Hitoshi Kumagai,^a ^* Satoshi Kawata ^b and Nobuhiro Ogihara ^a

^aToyota Central R&D Labs., Inc., 41-1 Yokomichi, Nagakute, Aichi 480-1192, Japan, and ^bDepartment of Chemistry, Fukuoka University, 8-19-1 Nanakuma Jonan-ku, Fukuoka, 814-0180, Japan
^*Correspondence e-mail: e1254@mosk.tytlabs.co.jp

Edited by T. Akitsu, Tokyo University of Science, Japan (Received 27 January 2025; accepted 3 February 2025; online 7 February 2025)

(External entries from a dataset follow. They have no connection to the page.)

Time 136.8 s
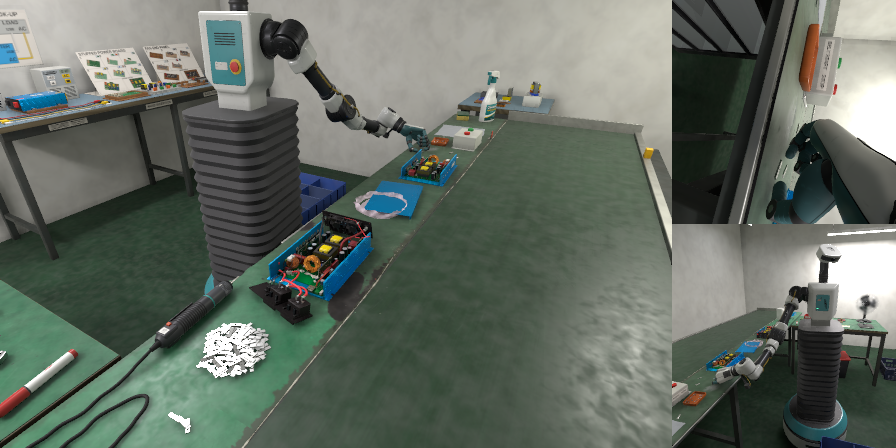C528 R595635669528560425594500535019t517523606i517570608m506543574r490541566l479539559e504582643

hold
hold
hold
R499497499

The asymmetric unit of the title compound, {[Co(C₁₂H₆O₆)(H₂O)₄]·2C₃H₇NO}_n or {[Co(H₂dondc)(H₂O)₄]·2DMF}_n, comprises half of a Co^II ion, half of a 1,5-dihydroxynaphthalene-2,6-dicarboxylate dianion (H₂dondc²⁻), two water molecules and a dimethylformamide (DMF) molecule. The Co^II ion, which is located on a crystallographic inversion center, exhibits a distorted six-coordinated octahedral geometry with two oxygen atoms of the H₂dondc²⁻ ligand and four oxygen atoms of the water molecules. The carboxylate group is almost coplanar with the naphthalene moiety and shows monodentate coordination to the Co^II ion. The Co^II ions are bridged by the H₂dondc²⁻ ligand to form a one-dimensional chain. The hydroxy groups of the ligand have intra-chain hydrogen bonding interactions with coordinated water molecules. The coordinated water molecules exhibit not only intra-chain hydrogen bonding interactions, but also inter-chain hydrogen-bonding interactions. The chains are connected by inter-chain hydrogen-bonding interactions and are arranged in parallel to form a two-dimensional network. The chains are further connected by inter-chain hydrogen-bonding interactions via the DMF molecules and C—H⋯π interactions to give a three-dimensional network.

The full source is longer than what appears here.